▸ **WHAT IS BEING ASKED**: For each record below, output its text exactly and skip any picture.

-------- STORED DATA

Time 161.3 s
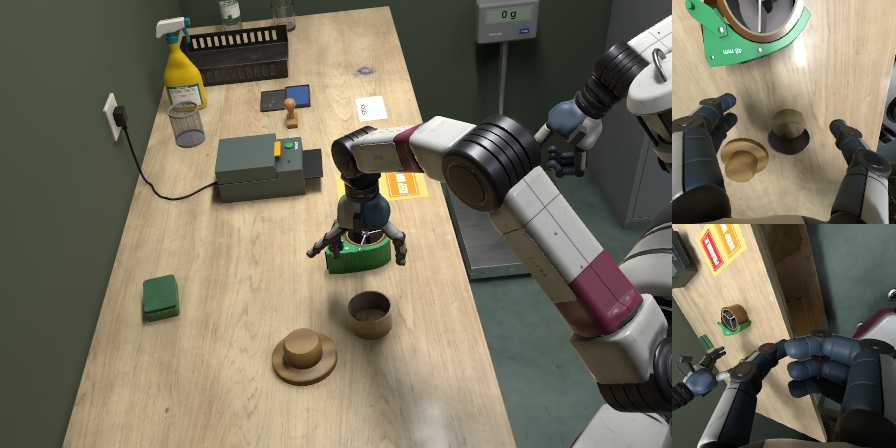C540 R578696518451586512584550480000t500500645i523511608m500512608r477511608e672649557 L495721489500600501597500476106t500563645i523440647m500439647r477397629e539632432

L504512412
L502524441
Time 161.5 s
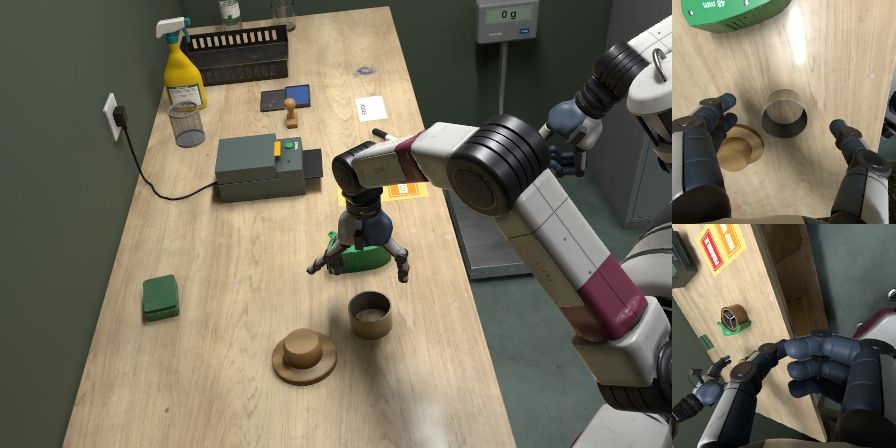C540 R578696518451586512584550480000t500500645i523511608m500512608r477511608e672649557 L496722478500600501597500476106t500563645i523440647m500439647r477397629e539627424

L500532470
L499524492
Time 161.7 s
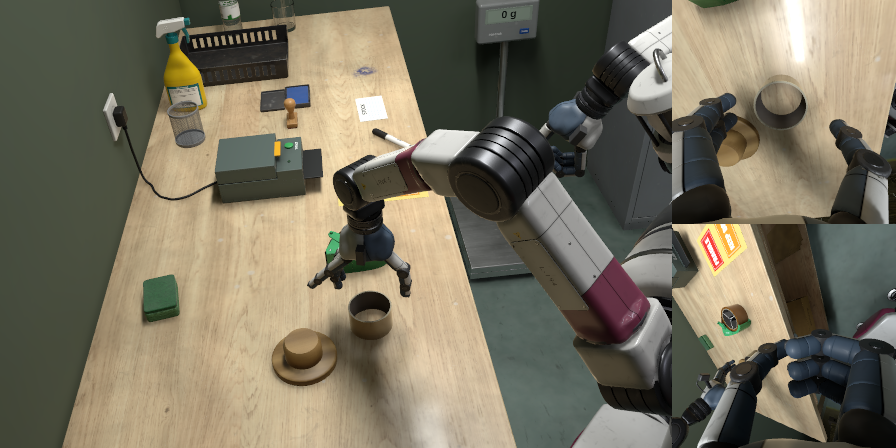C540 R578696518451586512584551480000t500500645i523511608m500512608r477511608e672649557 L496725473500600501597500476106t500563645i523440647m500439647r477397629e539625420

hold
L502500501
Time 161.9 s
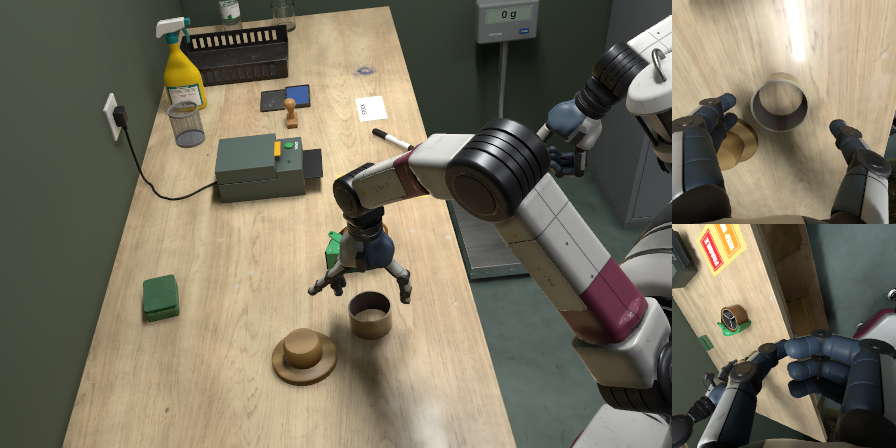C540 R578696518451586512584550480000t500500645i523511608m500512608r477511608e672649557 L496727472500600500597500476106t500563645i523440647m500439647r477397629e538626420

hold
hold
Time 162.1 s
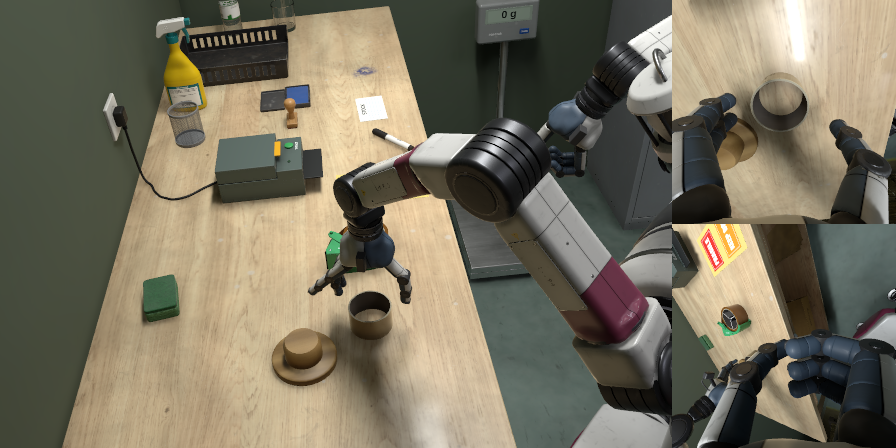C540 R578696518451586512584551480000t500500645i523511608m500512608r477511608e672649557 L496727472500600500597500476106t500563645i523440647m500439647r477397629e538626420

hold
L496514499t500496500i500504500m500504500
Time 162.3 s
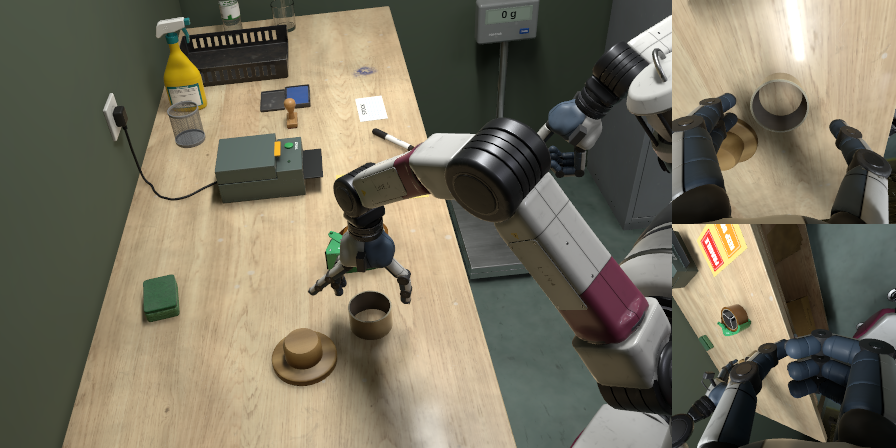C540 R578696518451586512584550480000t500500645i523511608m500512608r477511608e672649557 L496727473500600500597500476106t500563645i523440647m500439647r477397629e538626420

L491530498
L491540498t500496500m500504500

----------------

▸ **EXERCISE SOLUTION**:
Time 161.3 s
C540 R578696518451586512584550480000t500500645i523511608m500512608r477511608e672649557 L495721489500600501597500476106t500563645i523440647m500439647r477397629e539632432

L504512412
L502524441
Time 161.5 s
C540 R578696518451586512584550480000t500500645i523511608m500512608r477511608e672649557 L496722478500600501597500476106t500563645i523440647m500439647r477397629e539627424

L500532470
L499524492
Time 161.7 s
C540 R578696518451586512584551480000t500500645i523511608m500512608r477511608e672649557 L496725473500600501597500476106t500563645i523440647m500439647r477397629e539625420

hold
L502500501
Time 161.9 s
C540 R578696518451586512584550480000t500500645i523511608m500512608r477511608e672649557 L496727472500600500597500476106t500563645i523440647m500439647r477397629e538626420

hold
hold
Time 162.1 s
C540 R578696518451586512584551480000t500500645i523511608m500512608r477511608e672649557 L496727472500600500597500476106t500563645i523440647m500439647r477397629e538626420

hold
L496514499t500496500i500504500m500504500
Time 162.3 s
C540 R578696518451586512584550480000t500500645i523511608m500512608r477511608e672649557 L496727473500600500597500476106t500563645i523440647m500439647r477397629e538626420

L491530498
L491540498t500496500m500504500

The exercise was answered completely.